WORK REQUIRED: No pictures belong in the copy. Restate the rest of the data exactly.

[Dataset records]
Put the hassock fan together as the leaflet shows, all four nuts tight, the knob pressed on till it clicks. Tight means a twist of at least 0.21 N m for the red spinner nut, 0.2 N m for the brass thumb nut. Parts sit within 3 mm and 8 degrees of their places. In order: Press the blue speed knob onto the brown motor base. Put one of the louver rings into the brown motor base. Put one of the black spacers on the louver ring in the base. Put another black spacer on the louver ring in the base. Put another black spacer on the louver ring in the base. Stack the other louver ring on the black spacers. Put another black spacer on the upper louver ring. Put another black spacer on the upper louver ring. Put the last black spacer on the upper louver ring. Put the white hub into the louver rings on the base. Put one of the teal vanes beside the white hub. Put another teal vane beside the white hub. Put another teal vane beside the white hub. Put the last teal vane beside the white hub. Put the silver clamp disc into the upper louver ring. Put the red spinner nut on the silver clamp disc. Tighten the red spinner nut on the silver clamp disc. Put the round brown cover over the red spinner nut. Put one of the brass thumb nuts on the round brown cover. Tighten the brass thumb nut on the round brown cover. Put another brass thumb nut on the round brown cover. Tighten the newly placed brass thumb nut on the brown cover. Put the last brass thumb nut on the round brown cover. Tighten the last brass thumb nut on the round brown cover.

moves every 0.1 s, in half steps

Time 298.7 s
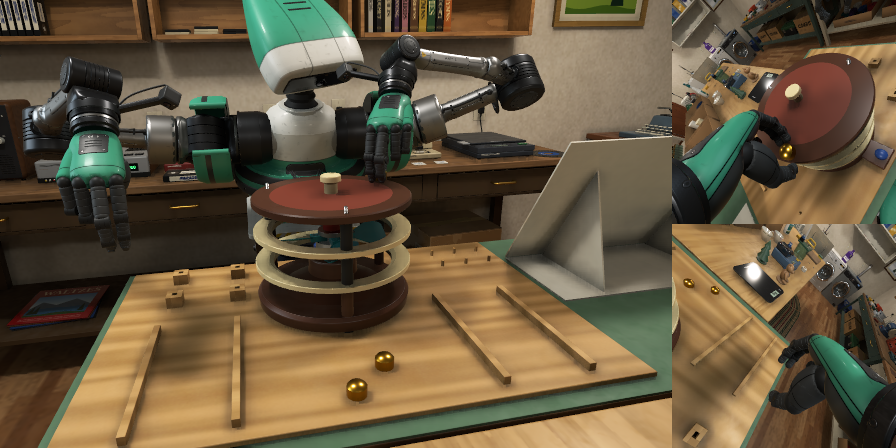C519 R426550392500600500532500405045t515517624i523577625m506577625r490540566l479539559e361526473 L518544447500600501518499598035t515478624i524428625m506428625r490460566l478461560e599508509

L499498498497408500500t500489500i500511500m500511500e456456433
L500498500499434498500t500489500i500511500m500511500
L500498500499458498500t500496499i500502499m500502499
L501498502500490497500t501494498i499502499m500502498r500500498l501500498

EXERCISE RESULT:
Put the hassock fan together as the leaflet shows, all four nuts tight, the knob pressed on till it clicks. Tight means a twist of at least 0.21 N m for the red spinner nut, 0.2 N m for the brass thumb nut. Parts sit within 3 mm and 8 degrees of their places. In order: Press the blue speed knob onto the brown motor base. Put one of the louver rings into the brown motor base. Put one of the black spacers on the louver ring in the base. Put another black spacer on the louver ring in the base. Put another black spacer on the louver ring in the base. Stack the other louver ring on the black spacers. Put another black spacer on the upper louver ring. Put another black spacer on the upper louver ring. Put the last black spacer on the upper louver ring. Put the white hub into the louver rings on the base. Put one of the teal vanes beside the white hub. Put another teal vane beside the white hub. Put another teal vane beside the white hub. Put the last teal vane beside the white hub. Put the silver clamp disc into the upper louver ring. Put the red spinner nut on the silver clamp disc. Tighten the red spinner nut on the silver clamp disc. Put the round brown cover over the red spinner nut. Put one of the brass thumb nuts on the round brown cover. Tighten the brass thumb nut on the round brown cover. Put another brass thumb nut on the round brown cover. Tighten the newly placed brass thumb nut on the brown cover. Put the last brass thumb nut on the round brown cover. Tighten the last brass thumb nut on the round brown cover.

moves every 0.1 s, in half steps

Time 298.7 s
C519 R426550392500600500532500405045t515517624i523577625m506577625r490540566l479539559e361526473 L518544447500600501518499598035t515478624i524428625m506428625r490460566l478461560e599508509

L499498498497408500500t500489500i500511500m500511500e456456433
L500498500499434498500t500489500i500511500m500511500
L500498500499458498500t500496499i500502499m500502499
L501498502500490497500t501494498i499502499m500502498r500500498l501500498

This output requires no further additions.